1) An Adaptive Boundary and Semantic Composite Segmentation method (ABSCS) is proposed. It includes adaptively dividing and modifying the aerial images with the proposed principles and methods, using the deep learning method to semantic segment and preprocess the small divided pieces, using three traditional methods to segment and preprocess original-size aerial images, adaptively selecting traditional results to modify the boundaries of individual objects in deep learning results, and combining the results of different objects. It provides a new solution for the semantic segmentation of individual objects in large-size aerial images.
2) A merging and post-processing method is proposed, in which the problem of connection inconsistency and poor boundary effect in the results of the deep learning method can be modified by using the traditional results. This work also proposes a way to adaptively select the most appropriate traditional results from the results of three traditional methods according to the individual object situation.
3) Through experimental comparison on the common aerial images dataset AeroScapes, the ABSCS method shows advantages in both qualitative and quantitative results. Moreover, it can deal with some applications with specific needs.
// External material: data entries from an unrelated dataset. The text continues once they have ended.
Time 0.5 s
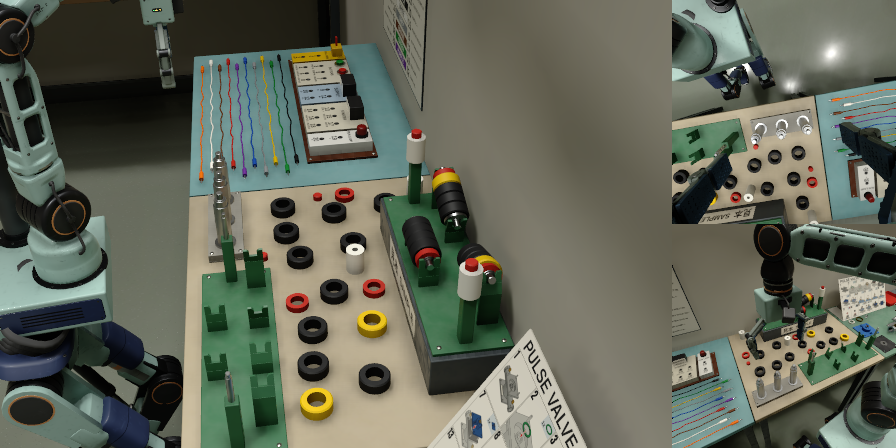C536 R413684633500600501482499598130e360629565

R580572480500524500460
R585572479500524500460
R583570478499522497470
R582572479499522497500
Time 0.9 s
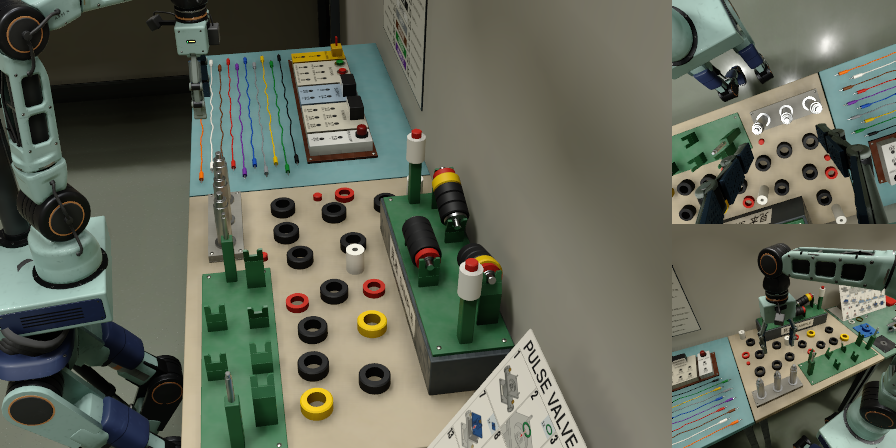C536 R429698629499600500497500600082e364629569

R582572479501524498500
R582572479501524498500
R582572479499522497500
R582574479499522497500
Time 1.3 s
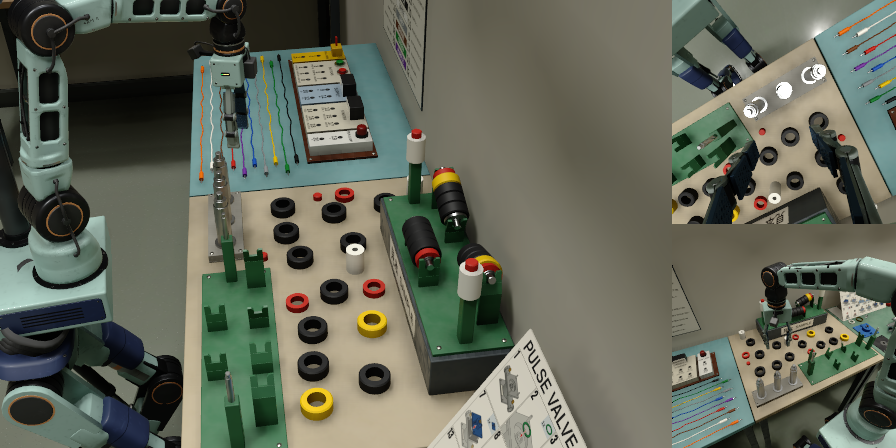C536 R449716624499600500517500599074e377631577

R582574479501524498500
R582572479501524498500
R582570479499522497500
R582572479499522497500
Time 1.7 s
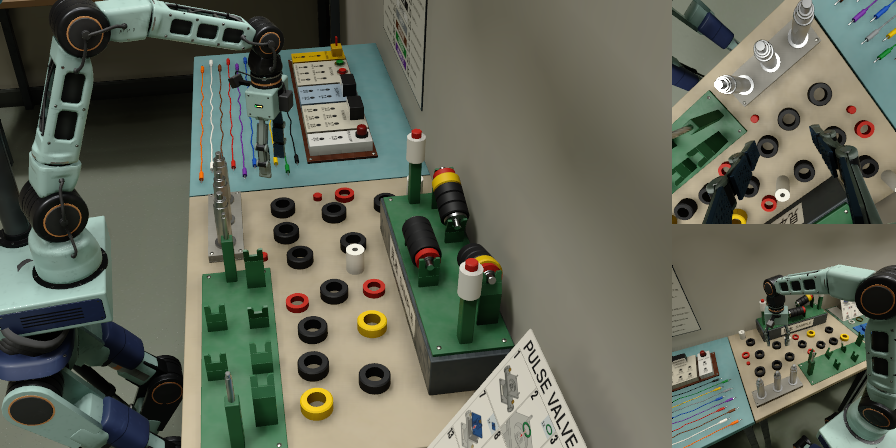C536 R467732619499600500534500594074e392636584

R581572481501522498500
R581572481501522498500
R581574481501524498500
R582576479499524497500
For example, completing point cloud segmentation and image inpainting when limited computing resources cannot handle deep learning models of a large size, but this size is needed to achieve a given performance.
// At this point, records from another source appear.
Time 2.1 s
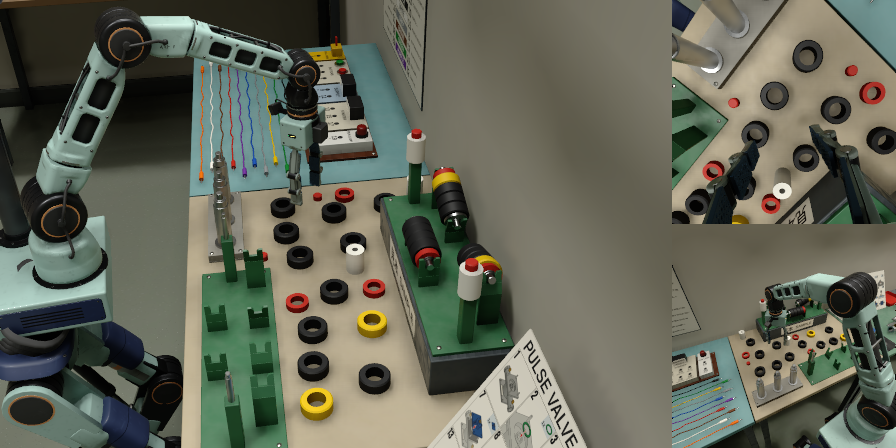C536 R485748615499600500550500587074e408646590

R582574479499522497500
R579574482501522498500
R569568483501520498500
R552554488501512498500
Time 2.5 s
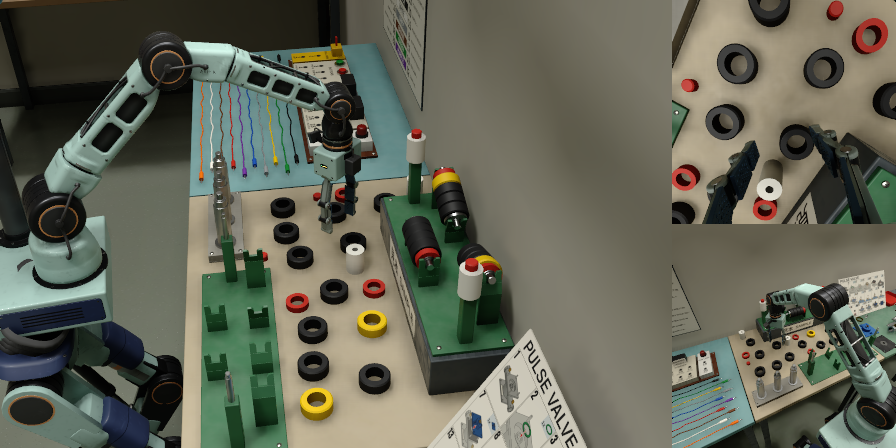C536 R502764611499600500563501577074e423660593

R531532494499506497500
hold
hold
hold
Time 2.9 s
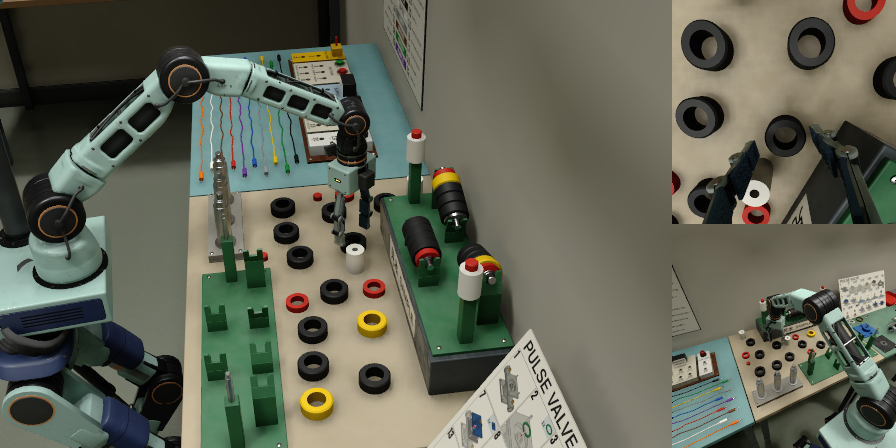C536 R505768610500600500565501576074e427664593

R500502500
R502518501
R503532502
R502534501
The following part of this work is divided into the following parts: the entire process of the ABSCS method, an introduction to the choice of deep learning and traditional methods and their preprocessing, the steps of merging and post-processing deep learning results by traditional methods, as well as our experiments, applications, and conclusions.
Image semantic segmentation contains not only object recognition but also image segmentation. Deep learning methods have the advantages of object recognition, classification, and localization, while traditional methods can obtain good boundary division based on image feature information and can be directly applied to large-size aerial images. For a series of applications with high requirements for semantic segmentation of large aerial images, the advantages of both two kinds of methods are indispensable. Therefore, this work proposes an adaptive boundary and semantic composite segmentation method based on these two different mechanisms for individual objects in large-size aerial images.
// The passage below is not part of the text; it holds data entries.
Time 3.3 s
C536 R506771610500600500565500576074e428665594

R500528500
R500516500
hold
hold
2.1 Method Background and Pipeline
In this work, aerial images refer to photos taken by cameras attached to a UAV or high-altitude overhead view images similar to UAV photos, which can be used in some related applications such as 3D reconstruction. This method is applicable to both urban scene images and rural scenes, and it can process large-size aerial images with limited GPU performances and get good results. The individual objects in this work refer to objects that usually have obviously independent and discrete characteristics. These objects usually have clear boundary features or obvious color information and are different from the surrounding background. To explain and verify the method, this work adopt the common aerial images dataset AeroScapes [39], which has several individual object classes for semantic segmentation, subsequent processing, and method validation.
This work chooses one deep learning method and three traditional image processing ones as the basis of the ABSCS method. The chosen deep learning method is DeepLab V3+ [28], which has been tested on many datasets, including large street scene datasets, and has achieved good results. The chosen traditional methods are three common, basic, and typical methods, including contour finding, K-means, and grab-cut. The three traditional methods are representative of thresholding and edge-based methods, clustering-based ones, and graph partitioning-based ones, which are respectively based on shape, color, and texture feature information. These three image feature information are usually used to effectively retrieve objects in the image [12,13]. Then, the proposed ABSCS method mainly performs semantic segmentation through the following four parts.
Step 1: Dividing or modifying aerial images to the specific-size images adaptively, semantically segmenting them with a deep learning method, and preprocessing the results to obtain multiple labels with only one kind of objects in each label.
Step 2: Segmenting original-size aerial images with different traditional processing methods and preprocessing the results to obtain multiple traditional labels including only one kind of traditional information in each label.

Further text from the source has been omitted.